Every group of one or more operators in the same region has a ParallelSequence queue which handles all tuple input and output from that thread. The '
sbprofile' log reports the ParallelSequence queues on lines that begin with "Q," and have a name ending in "ParallelSequence".
For example:
Q, geoMapTable.QueryInRef1:ParallelSequence, 0, 0, 2019-11-12 09:45:50.749where the columns "
0, 0" are the "Queue Max Size" and "Queue Current Size".

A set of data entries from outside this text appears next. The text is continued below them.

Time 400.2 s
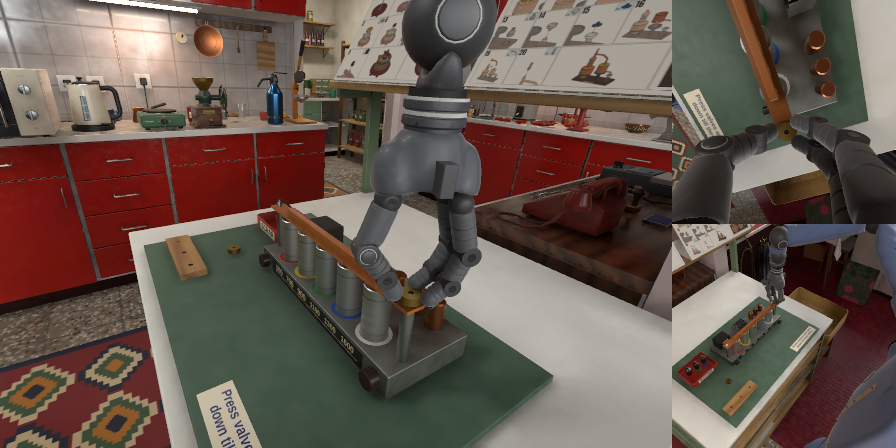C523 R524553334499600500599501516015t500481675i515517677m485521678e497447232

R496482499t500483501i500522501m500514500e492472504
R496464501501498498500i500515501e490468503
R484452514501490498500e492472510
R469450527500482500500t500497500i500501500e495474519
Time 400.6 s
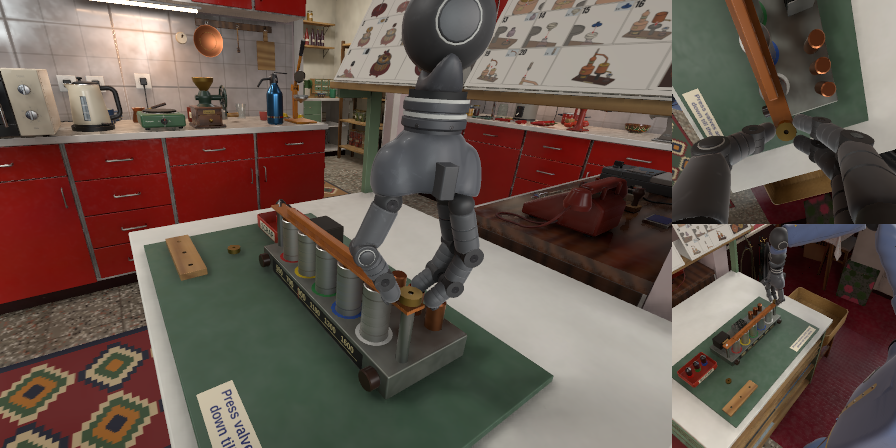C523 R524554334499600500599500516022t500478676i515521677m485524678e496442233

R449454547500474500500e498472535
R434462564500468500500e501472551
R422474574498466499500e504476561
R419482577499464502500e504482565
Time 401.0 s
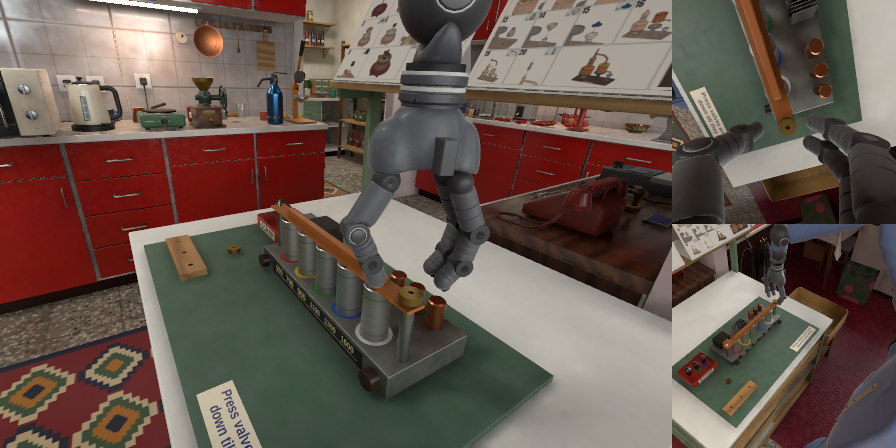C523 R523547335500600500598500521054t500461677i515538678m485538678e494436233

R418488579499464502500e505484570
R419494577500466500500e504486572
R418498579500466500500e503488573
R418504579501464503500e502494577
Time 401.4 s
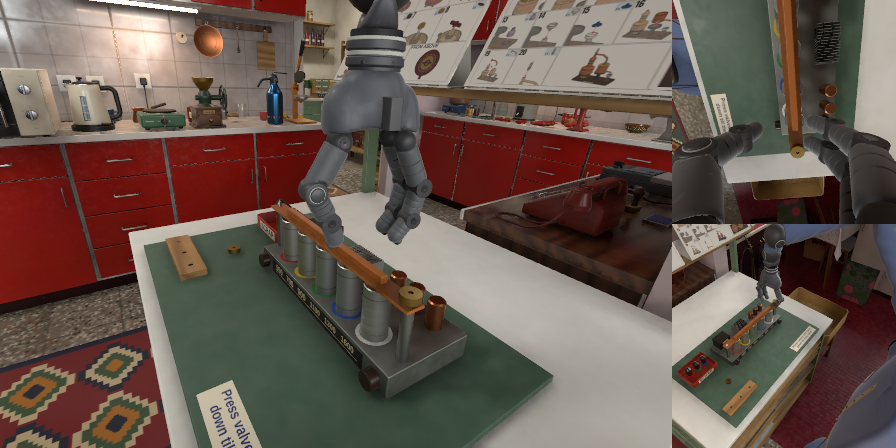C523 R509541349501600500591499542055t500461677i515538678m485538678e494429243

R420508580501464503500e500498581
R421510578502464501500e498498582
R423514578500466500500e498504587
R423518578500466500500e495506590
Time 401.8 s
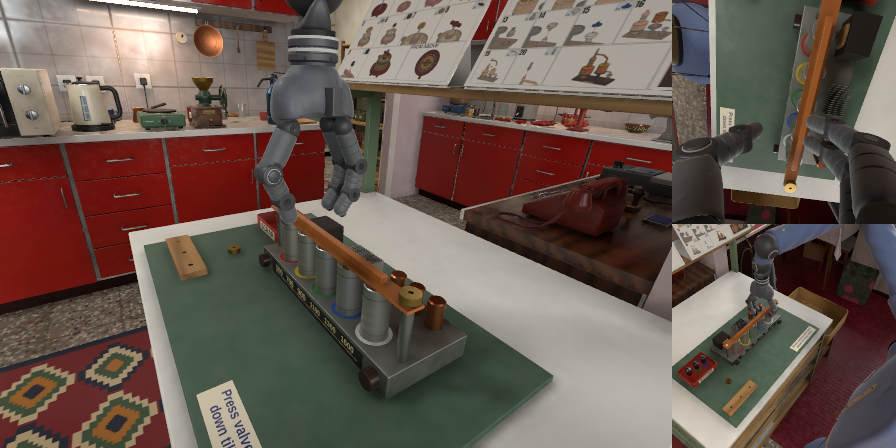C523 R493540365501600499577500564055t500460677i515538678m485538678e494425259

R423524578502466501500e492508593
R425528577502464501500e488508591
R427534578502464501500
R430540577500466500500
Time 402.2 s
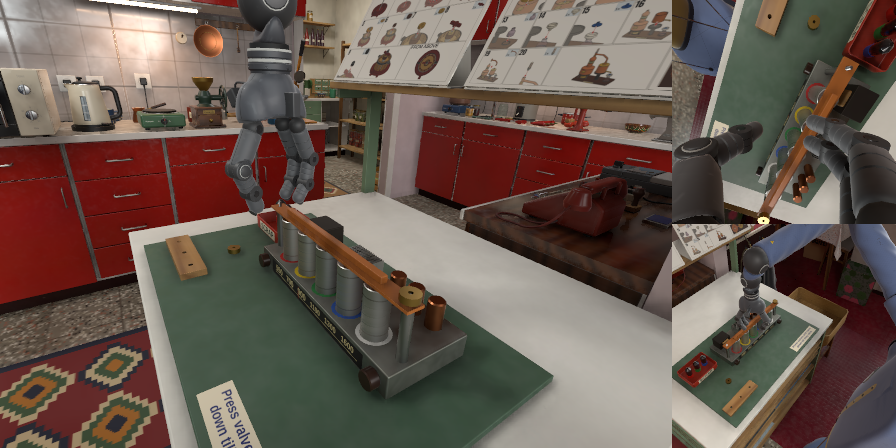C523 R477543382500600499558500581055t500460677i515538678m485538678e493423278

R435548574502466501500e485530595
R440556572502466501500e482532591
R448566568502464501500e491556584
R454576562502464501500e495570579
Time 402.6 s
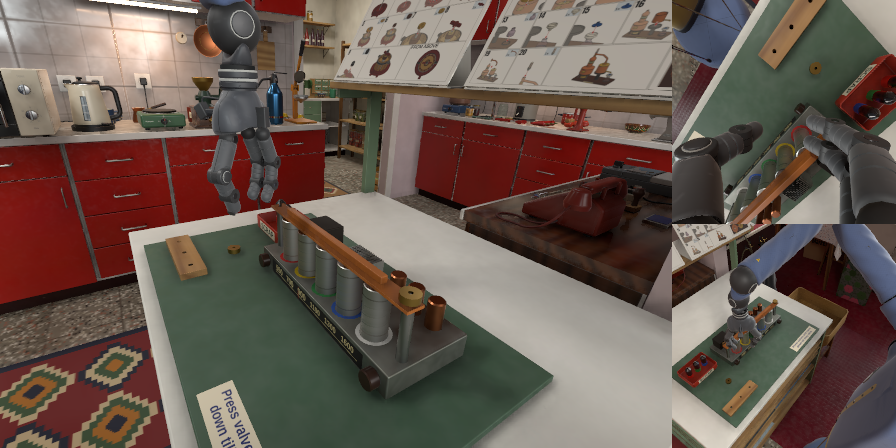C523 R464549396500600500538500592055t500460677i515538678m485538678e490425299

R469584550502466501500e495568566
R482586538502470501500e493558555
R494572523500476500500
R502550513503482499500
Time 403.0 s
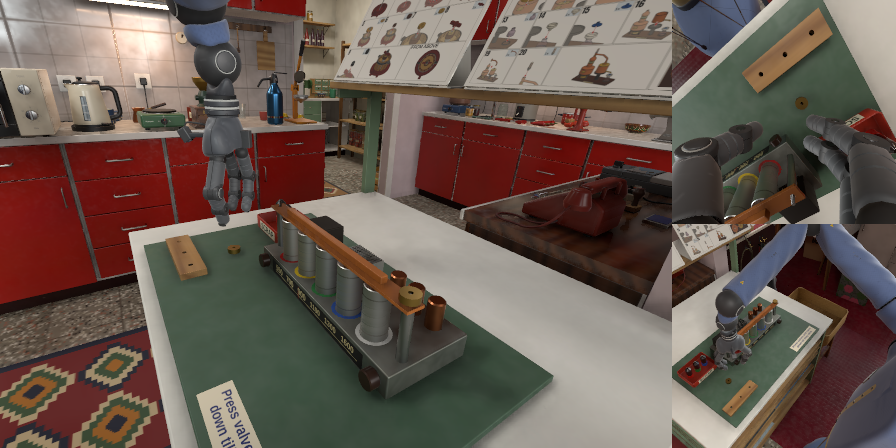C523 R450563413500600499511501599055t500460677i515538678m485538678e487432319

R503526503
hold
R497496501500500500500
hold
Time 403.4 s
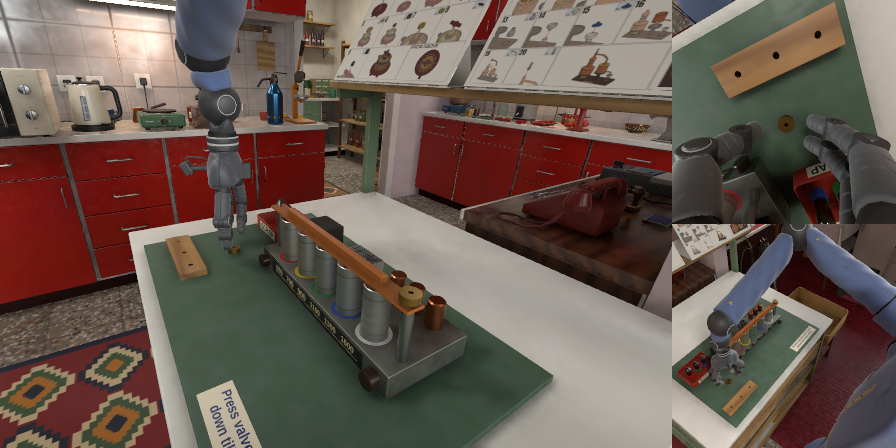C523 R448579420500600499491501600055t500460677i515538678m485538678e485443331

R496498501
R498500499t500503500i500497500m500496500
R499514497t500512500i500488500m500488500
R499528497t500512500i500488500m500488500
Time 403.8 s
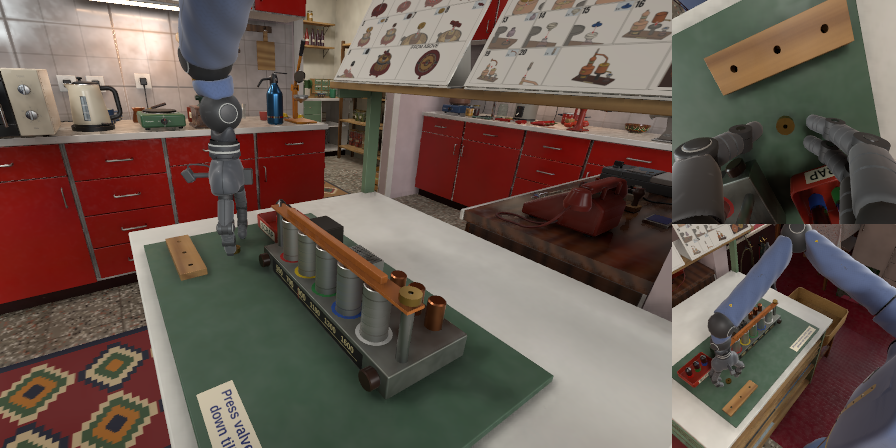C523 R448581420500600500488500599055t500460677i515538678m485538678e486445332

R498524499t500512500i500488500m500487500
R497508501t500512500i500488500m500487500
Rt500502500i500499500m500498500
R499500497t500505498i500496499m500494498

In the profile log created by '
sbprofile' pay attention to the "Queue Max Size" and "Queue Current Size" columns. The "Queue Max Size" indicates how backlogged the queue became at some point in the session. The "Queue Current Size" indicates the progression of queuing (and therefore latency) over time. In a module which is keeping up with input data rates these values will be small numbers of digits. A module which at times cannot keep up will have larger numbers in these columns. The log will indicate when queuing began and second-by-second reports of how it increases or decreases over time. A queue that consistently climbs over the course of the session indicates a module which should be given more CPU to keep up, and that can be provided by giving the module Concurrency and Multiplicity values greater than "1".
Operator CPU Time
The '
sbprofile' log output can help identify the specific operators which are taking the most CPU time, and these are candidates for both making them concurrent, so the work they do is isolated from and does not block other threads, and with multiplicity to split the work between 2 or more instances of the operator.
For example from
sbprofile output:
O, MyContainer.myModule.myOperator:1, 1, 1, 1.1, 10943, N/A, 2019-11-12 09:45:50.749This operator (instance ":1" of multiplicity>1) received one tuple, emitted one tuple, took 1.1% of the time this tuple spent in this region, and took 10.9 milliseconds to do its work.
If the microseconds value is consistently 1000000 (or even greater due to profiling limitations) then this operator used all of a CPU this second and did not share, so other operators in this region were blocked.